By Susan Schmidt and Peter Baker
Washington Post Staff Writers
Tuesday, January 27, 1998; Page A01
Monica S. Lewinsky's lawyer yesterday said he has given independent counsel Kenneth W. Starr a detailed account of what Lewinsky's testimony would be if she is granted immunity by Starr's office in its investigation of President Clinton.
Attorney William H. Ginsburg said he is awaiting a reply to what he described as a "complete proffer" to attorneys for Starr just as prosecutors prepare to bring their first witnesses and evidence before a federal grand jury here today. Ginsburg said in an interview he made an oral presentation of Lewinsky's proposed testimony to Starr's staff but declined to say what it would be. Starr's office declined to discuss the talks with Ginsburg.
"We have made a complete proffer and we are waiting for Judge Starr to decide what to do," Ginsburg said. "We have given him everything that Ms. Lewinsky would say if she is debriefed."
Starr's office has been searching aggressively for other witnesses or evidence that could establish that Clinton and Lewinsky had a sexual relationship, though it was unclear what progress it has made.

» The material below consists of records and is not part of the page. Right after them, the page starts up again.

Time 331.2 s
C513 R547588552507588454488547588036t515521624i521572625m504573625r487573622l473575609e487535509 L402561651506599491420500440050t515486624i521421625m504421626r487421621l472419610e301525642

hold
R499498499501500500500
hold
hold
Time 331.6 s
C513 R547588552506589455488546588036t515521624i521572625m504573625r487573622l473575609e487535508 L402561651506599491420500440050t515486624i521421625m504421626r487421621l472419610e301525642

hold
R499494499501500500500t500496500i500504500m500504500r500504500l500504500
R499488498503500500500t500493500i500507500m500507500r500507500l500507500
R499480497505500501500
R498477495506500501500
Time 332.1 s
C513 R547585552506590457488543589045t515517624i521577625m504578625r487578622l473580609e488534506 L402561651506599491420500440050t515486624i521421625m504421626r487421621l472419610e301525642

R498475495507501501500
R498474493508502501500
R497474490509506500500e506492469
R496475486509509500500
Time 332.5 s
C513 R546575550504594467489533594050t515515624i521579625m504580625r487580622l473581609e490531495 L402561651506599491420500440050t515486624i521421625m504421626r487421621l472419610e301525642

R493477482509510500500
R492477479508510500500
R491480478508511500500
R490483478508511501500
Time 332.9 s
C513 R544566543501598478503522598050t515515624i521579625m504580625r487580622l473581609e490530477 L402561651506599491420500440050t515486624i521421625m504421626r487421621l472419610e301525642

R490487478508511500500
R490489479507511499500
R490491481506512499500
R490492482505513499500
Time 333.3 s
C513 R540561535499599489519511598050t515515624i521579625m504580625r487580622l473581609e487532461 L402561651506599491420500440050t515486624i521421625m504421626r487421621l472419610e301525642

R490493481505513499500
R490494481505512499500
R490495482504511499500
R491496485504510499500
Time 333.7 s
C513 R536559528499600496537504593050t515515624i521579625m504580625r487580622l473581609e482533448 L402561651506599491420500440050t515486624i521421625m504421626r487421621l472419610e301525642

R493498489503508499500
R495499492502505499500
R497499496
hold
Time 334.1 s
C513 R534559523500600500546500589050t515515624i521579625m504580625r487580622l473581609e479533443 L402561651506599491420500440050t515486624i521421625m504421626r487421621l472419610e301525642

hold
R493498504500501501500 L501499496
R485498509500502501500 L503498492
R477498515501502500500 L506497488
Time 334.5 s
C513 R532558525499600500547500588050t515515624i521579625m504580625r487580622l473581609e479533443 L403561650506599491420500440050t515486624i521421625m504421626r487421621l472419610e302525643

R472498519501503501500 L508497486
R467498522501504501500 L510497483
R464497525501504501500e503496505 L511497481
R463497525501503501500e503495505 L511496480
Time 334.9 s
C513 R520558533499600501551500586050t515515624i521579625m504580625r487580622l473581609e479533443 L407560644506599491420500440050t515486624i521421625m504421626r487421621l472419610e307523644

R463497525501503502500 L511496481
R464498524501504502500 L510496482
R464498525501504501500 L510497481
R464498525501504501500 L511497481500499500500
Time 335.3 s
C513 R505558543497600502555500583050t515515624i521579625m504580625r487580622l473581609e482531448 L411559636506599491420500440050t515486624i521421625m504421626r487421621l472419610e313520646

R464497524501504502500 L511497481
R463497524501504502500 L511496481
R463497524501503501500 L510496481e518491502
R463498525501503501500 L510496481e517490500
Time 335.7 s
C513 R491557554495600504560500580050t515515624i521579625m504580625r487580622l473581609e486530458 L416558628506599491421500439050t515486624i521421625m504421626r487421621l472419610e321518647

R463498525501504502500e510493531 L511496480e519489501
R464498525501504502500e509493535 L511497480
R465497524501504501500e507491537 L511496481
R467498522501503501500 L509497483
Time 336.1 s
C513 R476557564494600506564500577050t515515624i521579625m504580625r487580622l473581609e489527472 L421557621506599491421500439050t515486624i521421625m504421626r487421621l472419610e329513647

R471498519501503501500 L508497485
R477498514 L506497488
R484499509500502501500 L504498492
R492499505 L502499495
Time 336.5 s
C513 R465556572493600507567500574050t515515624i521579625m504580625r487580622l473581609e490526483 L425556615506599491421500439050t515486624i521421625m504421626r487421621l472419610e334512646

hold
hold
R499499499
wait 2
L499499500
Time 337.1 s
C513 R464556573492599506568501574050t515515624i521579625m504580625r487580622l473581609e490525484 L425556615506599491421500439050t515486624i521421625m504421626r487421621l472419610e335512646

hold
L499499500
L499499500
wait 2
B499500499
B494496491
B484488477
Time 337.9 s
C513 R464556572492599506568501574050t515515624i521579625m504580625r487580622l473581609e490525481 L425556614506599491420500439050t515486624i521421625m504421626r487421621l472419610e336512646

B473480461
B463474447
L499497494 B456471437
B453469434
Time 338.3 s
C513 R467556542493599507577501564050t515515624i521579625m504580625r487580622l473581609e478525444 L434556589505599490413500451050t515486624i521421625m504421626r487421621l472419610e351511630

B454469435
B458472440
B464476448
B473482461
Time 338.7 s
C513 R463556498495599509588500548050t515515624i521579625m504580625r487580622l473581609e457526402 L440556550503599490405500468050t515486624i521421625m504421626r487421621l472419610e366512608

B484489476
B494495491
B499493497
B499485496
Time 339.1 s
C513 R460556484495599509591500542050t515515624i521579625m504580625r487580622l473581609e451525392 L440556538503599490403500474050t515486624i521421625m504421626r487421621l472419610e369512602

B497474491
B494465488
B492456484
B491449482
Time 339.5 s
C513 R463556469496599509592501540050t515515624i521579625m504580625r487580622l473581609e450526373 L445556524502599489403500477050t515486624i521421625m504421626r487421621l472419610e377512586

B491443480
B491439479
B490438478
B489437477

Investigators are seeking to interview Secret Service agents to determine if they may have observed any intimate encounters between Clinton and Lewinsky, according to sources familiar with the investigation, but it was not known if any interviews took place yesterday.
Ginsburg said he knows of no other witnesses with first-hand knowledge of any sexual encounters between the two.
"In my opinion, this is a one-witness case," he said. "Judge Starr has one witness and that witness is Monica Lewinsky. She is still, I believe, critical to Judge Starr's position."
Lewinsky, a 24-year-old former White House intern, yesterday made her first appearance in public since the scandal erupted into public view last Wednesday, as Ginsburg drove her from her Watergate apartment to a downtown law office, where they huddled all day. "She is getting stronger," Ginsburg told reporters gathered outside the building. "She does not like being isolated. We kept her under wraps at the Watergate as you all know. We intend to continue keeping her under wraps."
Ginsburg and Starr have been at loggerheads over a cooperation agreement for more than a week as the Los Angeles attorney demanded full immunity for his client and the independent counsel insisted first on a full accounting of what she would testify to. Until yesterday, Ginsburg had promised that Lewinsky would tell the full truth if protected from prosecution, but Starr's lawyers were unsure of what precisely she would say.
Ginsburg has declined to give Starr a written proffer, which is a standard prosecution tool for allowing potential targets to describe what information they could provide in exchange for leniency.
Attorneys for Clinton, meanwhile, asked a federal judge yesterday to move up the Paula Jones sexual harassment trial, now scheduled to begin May 27, because the case is being used "to destroy the President" and has mushroomed into such a media maelstrom that it distracts from important domestic and foreign issues.
"We ask for this relief because it is important not only to the President, but to the institution of the Presidency," wrote Clinton's lawyer, Robert S. Bennett.
With Clinton scheduled to give the State of the Union address to Congress tonight, Starr's office plans to put off for at least a day grand jury testimony from some of the key witnesses in the investigation, including Lewinsky's onetime friend Linda R. Tripp, who recorded conversations with Lewinsky and gave the audiotapes to Starr, and Clinton friend Vernon E. Jordan Jr., who is alleged to have urged Lewinsky to lie about an affair with the president.
Prosecutors and FBI agents are likely to present the grand jury with some of the physical and documentary evidence they have gathered, including some of the more than 20 hours of tape recordings of conversations between Tripp and Lewinsky.
The White House plans to turn over today many -- but not all -- of the documents sought by a Starr subpoena, a senior administration official said. Starr has sought entry logs, videotapes, message slips and other records that prosecutors believe could establish that Clinton and Lewinsky had an intimate relationship. The official said that the rest of the materials will be turned over when they are collected and that Clinton does not plan to assert executive privilege over any of the records.
Starr is also seeking a copy of Clinton's Jan. 17 sworn deposition in the Jones case, in which sources have said he denied having a sexual relationship with Lewinsky. However, Jones's lawyers had not received a subpoena by late afternoon.
In a Jan. 7 sworn affidavit that she gave in the Jones case, Lewinsky said she had never had a sexual relationship with Clinton. But on the tape recordings made surreptitiously by Tripp, Lewinsky purportedly described a sexual affair with Clinton that began in late 1995, months after she began work as a White House intern, and lasted until he began to distance himself from her last August.
In the Tripp tapes and a recording the FBI made with Tripp's help Jan. 13, sources said, Lewinsky talked about being pressed by Clinton and Jordan to conceal the truth about the relationship when questioned in the Jones suit.
Jones's lawyers have subpoenaed and interviewed women they think may have had sexual encounters with Clinton as part of an effort to show his behavior toward Jones fit a pattern. They sought out Lewinsky after receiving anonymous calls about her.